6.       Stratify patients into risk groups.  Using data analytics, patients can be sorted into three risk groups: healthy, intermediate or rising risk, and high risk.  Resources can then be allocated toward the groups in ways that yield the greatest return on investment.  For instance, strategies advocating exercise and healthy eating can be implemented at low cost and have general application across all three groups.  Strategies designed to keep patients in the rising-risk category from moving to the higher-risk category should perhaps receive the most attention because of the higher return on investment that can be realized.  By taking advantage of new Medicare payment codes to pay for chronic care management, providers can now receive compensation for more proactive management of high-risk, high-cost patients.

7.       Engage and activate patients within the population to take responsibility for their own health.  The Patient Activation Measure, developed by Judith Hibbard, and the 43 engagement behaviors, identified by Jesse Gruman of the Center for Advancing Heath, is an excellent tool for engaging the population.  The effort must be aimed at both the population level (to address the community social determinants of health) as well as at the specific patient level (engaging the patient in decisions and habits that impact their personal health status).
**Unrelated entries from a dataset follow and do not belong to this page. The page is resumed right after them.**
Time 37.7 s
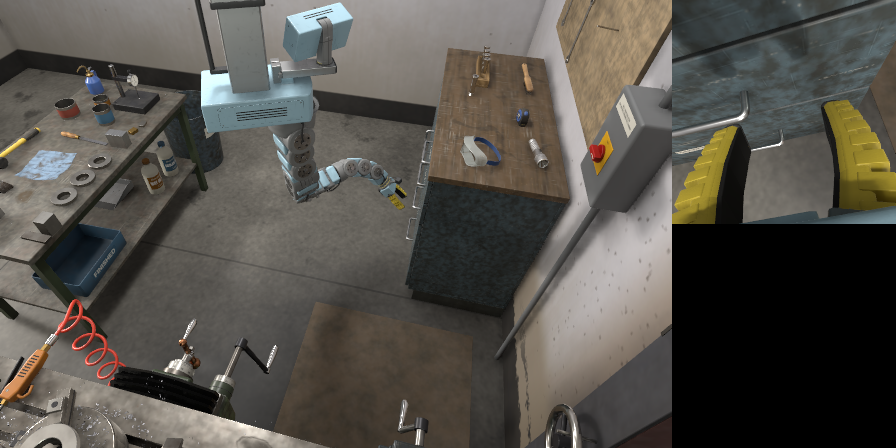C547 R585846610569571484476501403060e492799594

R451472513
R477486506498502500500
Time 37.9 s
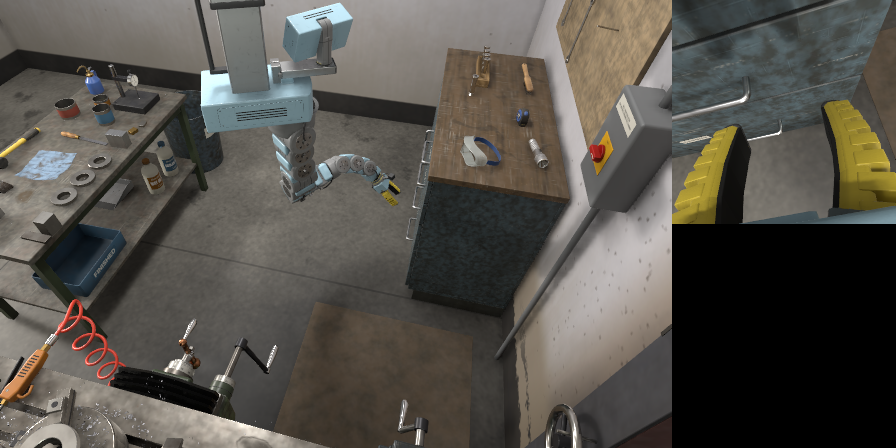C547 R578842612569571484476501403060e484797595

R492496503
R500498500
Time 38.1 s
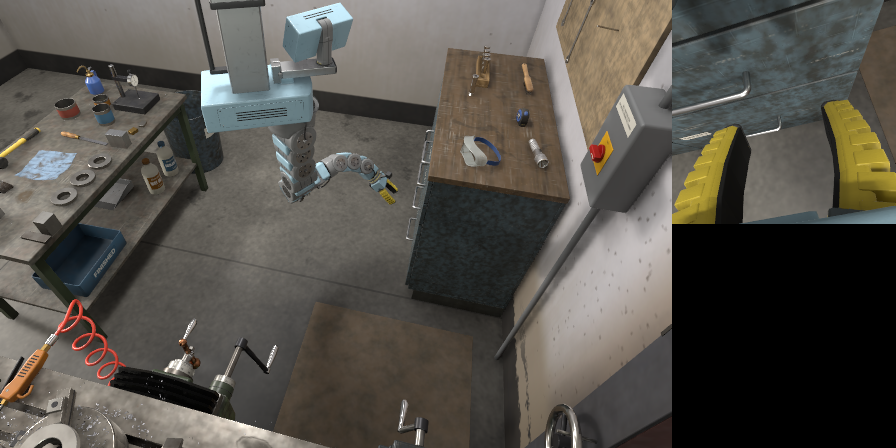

8.       Place in motion a continually evolving and dynamic plan that incrementally begins to manage care for the population.  It should contemplate a team approach, led by the Organizational Hub, but employ the skills and resources of all the assets of the community in which the population resides.  Care must be coordinated across the continuum of care, specialized for the patients based upon the stratification of risk groups.  The healthy group should receive wellness and prevention programs; the rising-risk group will need frequent screening for the condition for which they are at risk and interventions to encourage lifestyle changes, and the high-risk group will need care strategies to prevent further complications of their disease or diseases (as is frequently the case).
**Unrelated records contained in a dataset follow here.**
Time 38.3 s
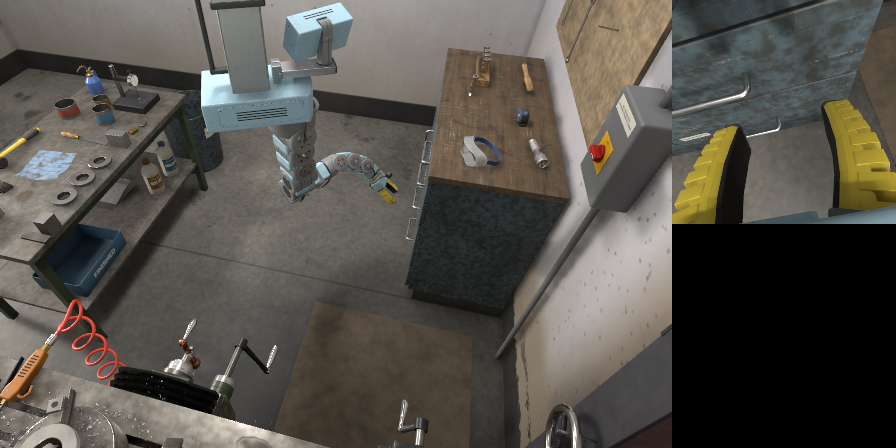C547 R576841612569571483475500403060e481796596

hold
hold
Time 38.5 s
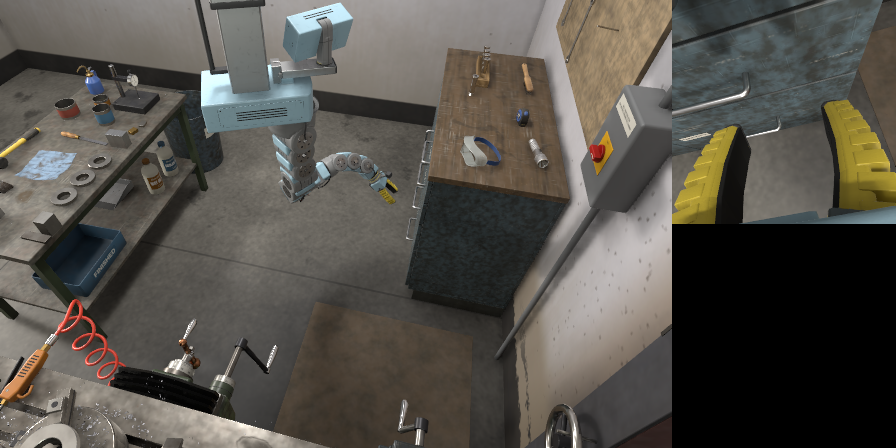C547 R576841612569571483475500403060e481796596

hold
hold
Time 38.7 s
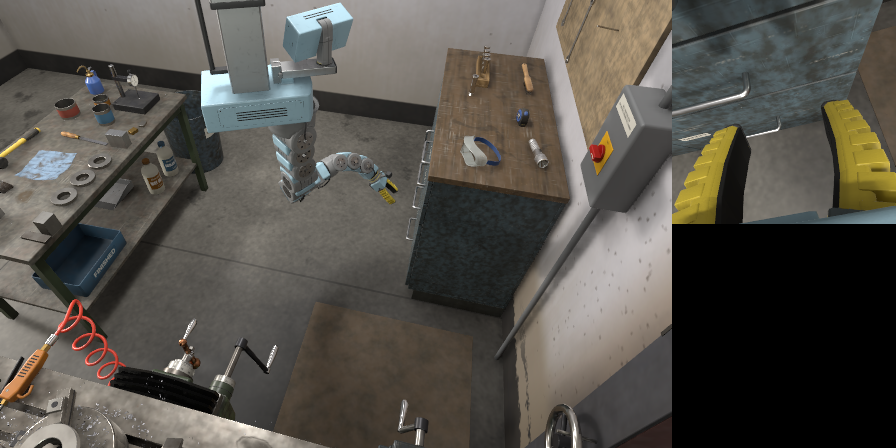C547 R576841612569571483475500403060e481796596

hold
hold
9.       Consider an investment in a lean, scalable care team that can expand the physician staff’s capabilities to effect population health management and allow practitioners to practice at the top of their respective licenses, doing what they presumably like doing best.

Strategically deployed advanced practitioners can greatly improve patient interaction and relieve physicians of time commitments. An expanded role for pharmacists can accelerate access to care, monitor medication therapy management, and prevent readmissions to the hospital.  Robust extended-care resource teams can provide the necessary patient monitoring and interaction to effect lifestyle change and assure patient compliance with care plans.  The care team can be empowered to care, communicate, and coordinate – all keys to managing care.  An integrated behavioral health function can have dramatic impact on patients’ compliance with care plans and significantly assist patients with co-morbidities.
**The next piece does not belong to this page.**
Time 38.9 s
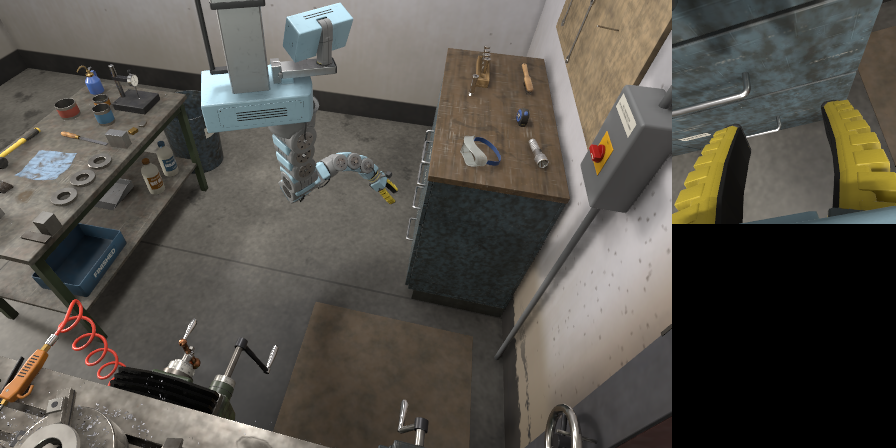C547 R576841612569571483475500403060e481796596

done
10.   Measure and compare outcomes with baseline data to demonstrate progress and success.  The basic IT system used will need the capability to identify clinical processes, care outcomes, cost of care, and patient satisfaction scores.  A system of continual process improvement will need to be implemented wherein the outcomes measured can identify areas that are capable of improvement so that the planning team can address those gaps and continue to advance capability and improve process.

Ultimately, population health is defined by the healthcare executives, clinicians, community stakeholders, and individuals comprising the population in question.  The definition emerges from the process of harmonizing the views and talents of those seeking to positively impact the population’s health status.  Each aspect of population health identified above – clinical, organizational, and technical – must be uniquely adapted to address the multiple needs of the defined population and the complexity of environmental factors within its community.